I'm trying to save on boilerplate code so tried to use { get; set; } idiom, but the function will not resolve.

This is the class with decorated properties.

public class Counter {
    private static Integer hits {get { if(hits == null) hits = 0; hits++; return hits; } private set; }
    private static Boolean foo {get;set;}

My unit test, that will not build, I get the error: Method does not exist or incorrect signature: void getHits() from the type Counter on every assert line.

@isTest public class CounterTest extends AbstractTestCase {
    @isTest static void testCounter() {
        Counter count = new Counter();

        // instance access, case sensitive and insensitive
        System.assert(count.getHits() == 1);
        System.assert(count.gethits() == 1);

        // static access, case sensitive and insensitive
        System.assert(Counter.getHits() == 2);
        System.assert(Counter.gethits() == 2);

        // even trivial example doesn't work

        // I even tried direct access, 
        System.debug('count : ' + Counter.hits);        
        System.assert(Counter.hits == 1);

I've using v44 of apex, how on earth are these used?

Yes, there are lot of questions about { get; set; } but non address this specific point


2 Answers 2


From Apex, you reference it the same as if it didn't have a getter or setter defined. The fact that it is private means you will need to use the @TestVisible annotation if you want to test against it, but also strongly indicates you shouldn't be testing it, or it shouldn't be private. Usually I will use a public getter and private setter.

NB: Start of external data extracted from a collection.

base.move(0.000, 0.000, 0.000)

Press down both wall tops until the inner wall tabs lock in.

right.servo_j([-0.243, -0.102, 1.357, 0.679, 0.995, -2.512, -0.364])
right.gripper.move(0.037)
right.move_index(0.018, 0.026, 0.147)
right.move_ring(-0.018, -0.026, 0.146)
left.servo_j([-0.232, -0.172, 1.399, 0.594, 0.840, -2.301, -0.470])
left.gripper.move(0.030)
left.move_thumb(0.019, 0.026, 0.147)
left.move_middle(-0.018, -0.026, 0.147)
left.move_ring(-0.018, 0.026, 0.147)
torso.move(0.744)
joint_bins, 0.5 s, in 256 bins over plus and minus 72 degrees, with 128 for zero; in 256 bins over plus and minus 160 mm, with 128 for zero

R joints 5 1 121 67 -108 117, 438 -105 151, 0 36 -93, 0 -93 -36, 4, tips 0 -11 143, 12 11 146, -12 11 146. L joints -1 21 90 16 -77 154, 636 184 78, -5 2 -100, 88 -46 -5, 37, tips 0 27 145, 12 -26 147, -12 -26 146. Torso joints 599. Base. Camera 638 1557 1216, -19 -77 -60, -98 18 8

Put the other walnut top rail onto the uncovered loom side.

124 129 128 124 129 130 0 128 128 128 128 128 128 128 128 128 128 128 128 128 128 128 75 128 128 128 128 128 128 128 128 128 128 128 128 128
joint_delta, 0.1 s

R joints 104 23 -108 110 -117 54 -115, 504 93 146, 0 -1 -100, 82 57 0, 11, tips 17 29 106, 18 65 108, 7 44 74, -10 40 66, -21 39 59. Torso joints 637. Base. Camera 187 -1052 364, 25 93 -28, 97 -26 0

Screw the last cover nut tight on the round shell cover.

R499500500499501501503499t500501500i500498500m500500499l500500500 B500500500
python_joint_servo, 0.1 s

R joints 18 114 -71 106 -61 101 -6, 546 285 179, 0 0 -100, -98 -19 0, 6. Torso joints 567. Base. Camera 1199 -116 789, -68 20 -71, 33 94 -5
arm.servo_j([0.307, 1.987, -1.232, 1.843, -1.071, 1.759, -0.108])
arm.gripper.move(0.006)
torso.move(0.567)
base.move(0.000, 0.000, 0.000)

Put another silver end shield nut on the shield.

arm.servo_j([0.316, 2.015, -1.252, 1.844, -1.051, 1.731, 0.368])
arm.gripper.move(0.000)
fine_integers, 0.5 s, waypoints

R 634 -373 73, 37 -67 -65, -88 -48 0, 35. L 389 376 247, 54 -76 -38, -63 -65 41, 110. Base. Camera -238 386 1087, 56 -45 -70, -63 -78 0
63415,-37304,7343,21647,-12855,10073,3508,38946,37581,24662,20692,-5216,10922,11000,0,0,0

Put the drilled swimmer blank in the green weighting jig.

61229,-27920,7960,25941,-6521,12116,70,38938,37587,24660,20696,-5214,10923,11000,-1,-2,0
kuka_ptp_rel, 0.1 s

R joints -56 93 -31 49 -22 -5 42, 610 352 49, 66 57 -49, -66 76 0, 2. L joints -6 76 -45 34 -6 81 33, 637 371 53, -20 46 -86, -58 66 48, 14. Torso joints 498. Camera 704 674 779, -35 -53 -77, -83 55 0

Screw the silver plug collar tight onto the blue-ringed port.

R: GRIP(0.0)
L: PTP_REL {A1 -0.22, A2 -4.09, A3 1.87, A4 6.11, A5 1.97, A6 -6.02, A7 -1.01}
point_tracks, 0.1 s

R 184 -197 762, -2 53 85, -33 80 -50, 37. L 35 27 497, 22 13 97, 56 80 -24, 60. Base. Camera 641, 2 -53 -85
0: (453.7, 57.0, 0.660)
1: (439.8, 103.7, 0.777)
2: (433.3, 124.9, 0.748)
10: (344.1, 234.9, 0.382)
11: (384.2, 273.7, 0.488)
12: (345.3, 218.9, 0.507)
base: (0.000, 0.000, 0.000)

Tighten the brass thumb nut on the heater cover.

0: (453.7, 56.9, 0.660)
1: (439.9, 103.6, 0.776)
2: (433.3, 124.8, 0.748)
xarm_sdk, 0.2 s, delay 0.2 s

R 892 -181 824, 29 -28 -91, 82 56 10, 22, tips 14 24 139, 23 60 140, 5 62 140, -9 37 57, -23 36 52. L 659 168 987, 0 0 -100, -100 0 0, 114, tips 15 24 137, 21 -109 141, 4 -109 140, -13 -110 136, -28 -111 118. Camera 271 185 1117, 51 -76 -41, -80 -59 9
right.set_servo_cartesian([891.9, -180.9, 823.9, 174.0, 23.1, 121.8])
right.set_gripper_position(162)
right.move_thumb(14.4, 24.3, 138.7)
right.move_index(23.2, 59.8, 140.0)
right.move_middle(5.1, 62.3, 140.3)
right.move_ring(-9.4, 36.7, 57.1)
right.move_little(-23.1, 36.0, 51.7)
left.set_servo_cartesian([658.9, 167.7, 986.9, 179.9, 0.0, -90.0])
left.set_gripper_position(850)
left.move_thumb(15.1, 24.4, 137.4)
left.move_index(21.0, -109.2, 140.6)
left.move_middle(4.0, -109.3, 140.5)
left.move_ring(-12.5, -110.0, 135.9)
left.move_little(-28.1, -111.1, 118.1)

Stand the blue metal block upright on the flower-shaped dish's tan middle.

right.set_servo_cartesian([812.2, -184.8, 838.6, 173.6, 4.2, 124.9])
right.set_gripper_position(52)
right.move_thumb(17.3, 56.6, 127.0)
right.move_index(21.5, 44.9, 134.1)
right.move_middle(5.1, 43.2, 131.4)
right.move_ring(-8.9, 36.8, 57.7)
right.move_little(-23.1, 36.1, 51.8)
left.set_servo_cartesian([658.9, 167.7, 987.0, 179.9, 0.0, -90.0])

public Integer myAttribute { get; private set; }

Once you do that, the reference is simply:

system.assertEquals(1, Counter.hits);

Please note that you should always prefer assertEquals(expected, observed) over assert(expected == observed), and that the expected value comes first. Following these rules will give you much clearer assertion failures, as would including a useful message (the optional third parameter).

  • 1
    So 'private' applies to the get/set and not just the property, I expected the property to be private and the get/set to be implicitly public, which is why I expressly made the set private and left the set as default. so much for the principle of least astonishment. :) Jan 18, 2019 at 9:35
  • They inherit unless you specify an override.
    – Adrian Larson
    Jan 18, 2019 at 14:18

To clarify the syntax (if hits wasn't static):

count.hits = 1; // calls the "set"
Integer foo = count.hits; // calls the "get"

You can't call count.getHits(). The calling syntax looks just like accessing a field.

However, since "hits" is static, it is not tied to an instance of your class, but to your class directly. You would access it as Counter.hits.

Then, you'll need to do something about visibility; either annotate with TestVisible, or make the property public.